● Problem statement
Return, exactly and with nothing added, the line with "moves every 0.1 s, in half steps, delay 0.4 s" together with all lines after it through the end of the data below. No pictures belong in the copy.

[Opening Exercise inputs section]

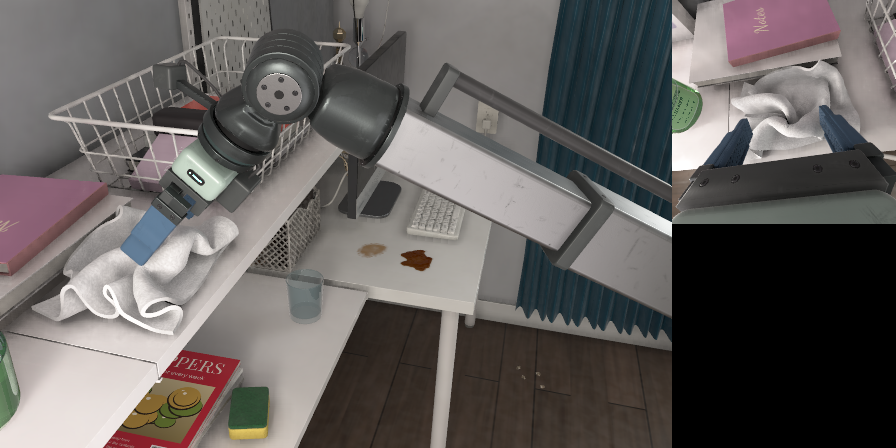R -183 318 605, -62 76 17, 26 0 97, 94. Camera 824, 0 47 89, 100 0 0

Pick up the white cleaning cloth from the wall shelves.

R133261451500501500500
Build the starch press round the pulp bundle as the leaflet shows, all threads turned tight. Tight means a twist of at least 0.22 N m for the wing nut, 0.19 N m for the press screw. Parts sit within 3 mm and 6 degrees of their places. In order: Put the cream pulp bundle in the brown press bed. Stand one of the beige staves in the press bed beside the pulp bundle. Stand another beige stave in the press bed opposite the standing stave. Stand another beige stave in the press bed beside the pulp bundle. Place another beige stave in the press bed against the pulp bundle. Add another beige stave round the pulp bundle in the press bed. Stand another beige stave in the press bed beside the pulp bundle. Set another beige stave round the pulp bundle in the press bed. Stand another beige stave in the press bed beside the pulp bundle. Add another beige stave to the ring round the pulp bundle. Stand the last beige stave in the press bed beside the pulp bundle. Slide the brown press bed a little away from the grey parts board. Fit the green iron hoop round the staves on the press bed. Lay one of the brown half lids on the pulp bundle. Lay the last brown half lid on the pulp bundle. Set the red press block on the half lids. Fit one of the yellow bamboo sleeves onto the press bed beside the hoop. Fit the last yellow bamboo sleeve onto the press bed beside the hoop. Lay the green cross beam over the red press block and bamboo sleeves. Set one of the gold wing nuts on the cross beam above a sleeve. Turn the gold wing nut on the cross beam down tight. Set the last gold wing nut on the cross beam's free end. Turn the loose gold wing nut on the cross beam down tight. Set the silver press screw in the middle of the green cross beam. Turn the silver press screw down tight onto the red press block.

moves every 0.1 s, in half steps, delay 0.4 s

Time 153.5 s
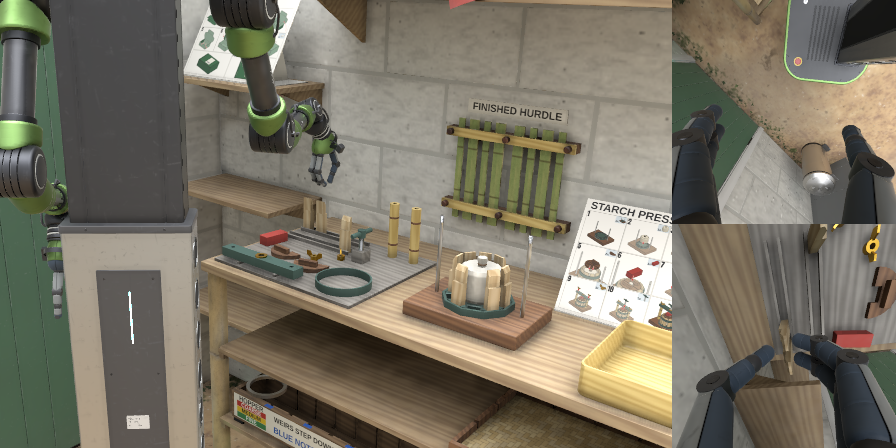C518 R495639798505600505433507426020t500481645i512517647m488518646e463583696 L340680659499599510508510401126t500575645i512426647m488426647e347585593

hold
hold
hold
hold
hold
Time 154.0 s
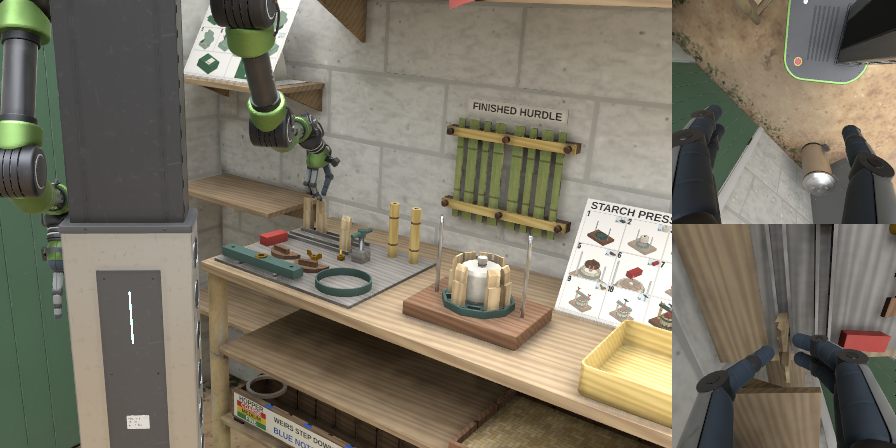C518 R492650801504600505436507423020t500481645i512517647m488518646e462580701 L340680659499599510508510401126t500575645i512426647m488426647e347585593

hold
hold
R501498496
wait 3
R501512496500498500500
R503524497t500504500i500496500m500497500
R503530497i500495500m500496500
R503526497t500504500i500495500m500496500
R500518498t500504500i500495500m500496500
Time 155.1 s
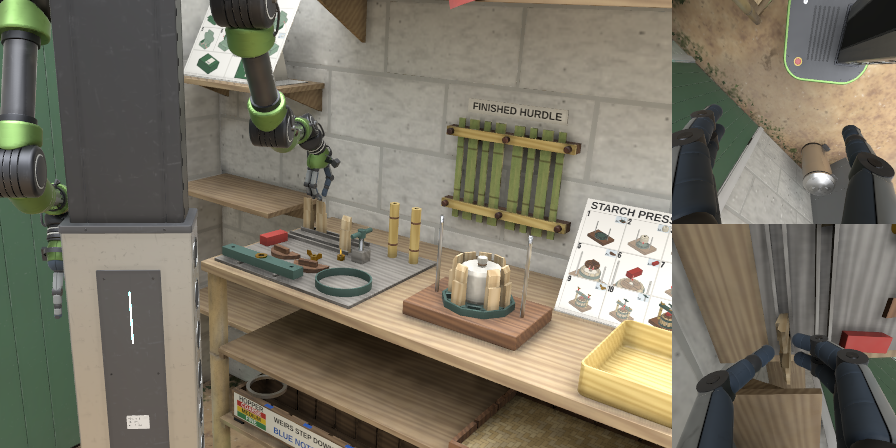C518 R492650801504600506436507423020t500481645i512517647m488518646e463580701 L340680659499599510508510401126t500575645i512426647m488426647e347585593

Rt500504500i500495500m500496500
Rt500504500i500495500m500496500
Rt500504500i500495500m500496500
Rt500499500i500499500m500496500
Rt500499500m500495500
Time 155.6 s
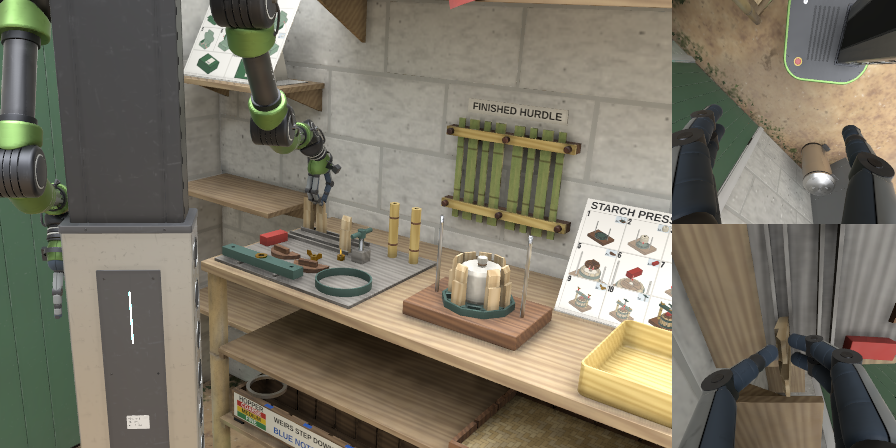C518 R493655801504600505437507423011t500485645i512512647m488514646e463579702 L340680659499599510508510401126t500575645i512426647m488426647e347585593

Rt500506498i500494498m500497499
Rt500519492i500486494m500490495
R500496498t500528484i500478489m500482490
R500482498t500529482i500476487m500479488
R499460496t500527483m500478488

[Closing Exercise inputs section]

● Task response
moves every 0.1 s, in half steps, delay 0.4 s

Time 153.5 s
C518 R495639798505600505433507426020t500481645i512517647m488518646e463583696 L340680659499599510508510401126t500575645i512426647m488426647e347585593

hold
hold
hold
hold
hold
Time 154.0 s
C518 R492650801504600505436507423020t500481645i512517647m488518646e462580701 L340680659499599510508510401126t500575645i512426647m488426647e347585593

hold
hold
R501498496
wait 3
R501512496500498500500
R503524497t500504500i500496500m500497500
R503530497i500495500m500496500
R503526497t500504500i500495500m500496500
R500518498t500504500i500495500m500496500
Time 155.1 s
C518 R492650801504600506436507423020t500481645i512517647m488518646e463580701 L340680659499599510508510401126t500575645i512426647m488426647e347585593

Rt500504500i500495500m500496500
Rt500504500i500495500m500496500
Rt500504500i500495500m500496500
Rt500499500i500499500m500496500
Rt500499500m500495500
Time 155.6 s
C518 R493655801504600505437507423011t500485645i512512647m488514646e463579702 L340680659499599510508510401126t500575645i512426647m488426647e347585593

Rt500506498i500494498m500497499
Rt500519492i500486494m500490495
R500496498t500528484i500478489m500482490
R500482498t500529482i500476487m500479488
R499460496t500527483m500478488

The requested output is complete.